Currently I am working on integration of DRBD with a clustering SW different
>from 'heartbeat'. However, there seems to be a general problem with cluster
integration.
One of the benefits of a cluster is that you have a central intelligence,
which knows about the state of all resources. Depending on that it can be
decide which resource gets active. Status of the resources can be gathered
by probing or capturing events.
The problem with DRBD is that the intelligence about the state is
distributed to the two nodes. In practice you read the state from each nodes
proc filesystem. On the other hand there is some administrative dependency
between these two instances. E.g. you may not switch one instance to primary
if the other one already is primary.
The specific problem I am faced with is that in case of a graceful failover,
the clustering software switches the active node to secondary. After
execution of the appropriate 'drbdsetup /dev/nb0 secondary' command, the
former standby node is switched to primary with the 'drbdsetup /dev/nb0
primary' command.

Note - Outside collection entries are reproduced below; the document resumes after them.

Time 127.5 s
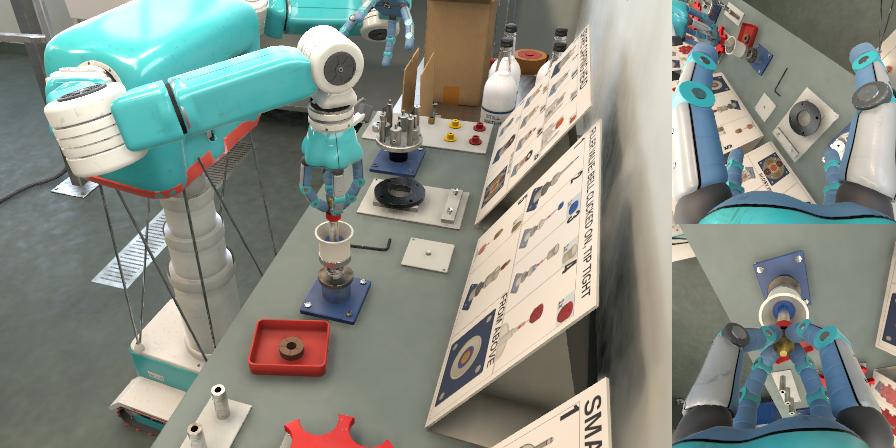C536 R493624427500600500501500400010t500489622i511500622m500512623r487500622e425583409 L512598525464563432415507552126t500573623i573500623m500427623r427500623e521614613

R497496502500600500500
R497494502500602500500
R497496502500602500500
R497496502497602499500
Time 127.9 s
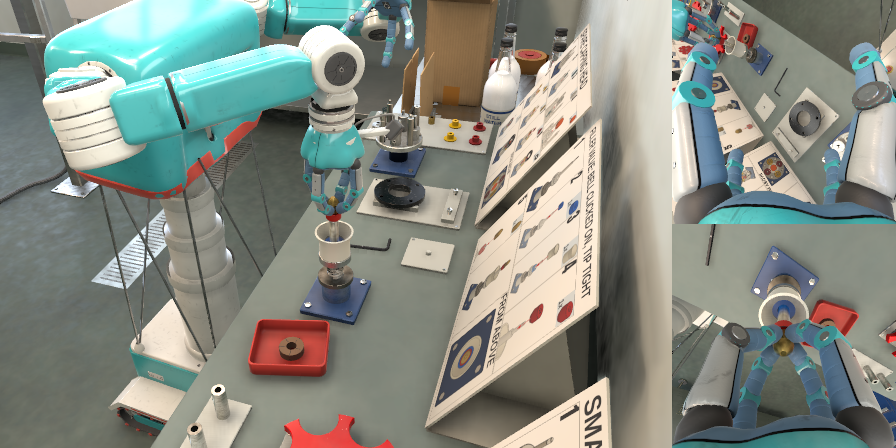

The problem is that these commands are not synchronously
applied to the other node.
This means when switching a node to secondary the other local DRBD still
assumes the other node is primary, which can lead to a Primary/Primary
situation. If this happens the other node is forced into a Standalone state,
which is not what we wanted.
One solution for that can be to provide some kind of synchronous state
transition, which notifies the caller if the other node got the information
as well.

I appreciate your feedback :-)

/Wolfram

=======================================================================
Wolfram Weyer FORCE COMPUTERS GmbH
Staff Engineer - Systems Engineering A Solectron Subsidiary

phone: +49 89 60814-523 Street: Prof.-Messerschmitt-Str. 1
fax: +49 89 60814-112 City: D-85579 Neubiberg/Muenchen
mailto:Wolfram.Weyer@example.com <mailto:Wolfram.Weyer@force.de>
http://www.forcecomputers.com <http://www.forcecomputers.com/>
=======================================================================

I am trying te be more visible on the list again, so I guess I should
share my opinion on this...

* Weyer, Wolfram <Wolfram.Weyer@example.com> [011213 15:40]:
> Currently I am working on integration of DRBD with a clustering SW different
> from 'heartbeat'. However, there seems to be a general problem with cluster
> integration.
> One of the benefits of a cluster is that you have a central intelligence,
> which knows about the state of all resources. Depending on that it can be
> decide which resource gets active. Status of the resources can be gathered
> by probing or capturing events.
> The problem with DRBD is that the intelligence about the state is
> distributed to the two nodes. In practice you read the state from each nodes
> proc filesystem.

This point was raised before. To address this the "st:" field contains the
state of the local and the remote node.

> On the other hand there is some administrative dependency
> between these two instances. E.g. you may not switch one instance to primary
> if the other one already is primary.
> The specific problem I am faced with is that in case of a graceful failover,
> the clustering software switches the active node to secondary. After
> execution of the appropriate 'drbdsetup /dev/nb0 secondary' command, the
> former standby node is switched to primary with the 'drbdsetup /dev/nb0
> primary' command. The problem is that these commands are not synchronously
> applied to the other node.
> This means when switching a node to secondary the other local DRBD still
> assumes the other node is primary, which can lead to a Primary/Primary
> situation. If this happens the other node is forced into a Standalone state,
> which is not what we wanted.
> One solution for that can be to provide some kind of synchronous state
> transition, which notifies the caller if the other node got the information
> as well.
>
> I appreciate your feedback :-)
>
> /Wolfram
>

If you are issuing the two commands (drbdsetup xxx primary and
drbdsetup xxx secondary really concurrently (which is a hard problem on its own)
it should not lead to a disconnect.

Reason:
If you set the state of a node from sec->pri it does not care about the
state of the other node (since these state transitions are not done in an
transactional way in DRBD). It will simply send a message to its partner
telling him about its state change.
The other node receives the state change and checks if the change leads
to an invalid cluster state (pri/pri). If it is invalid it will
disconnect = cs:Standallone.

Solution for your problem:
Ensure a causal order of your drbdsetup calls. E.g. by sending a message
after issuing drbdsetup xxx secondary. The other node issues
drbdsetup xxx primary after it has seen that message.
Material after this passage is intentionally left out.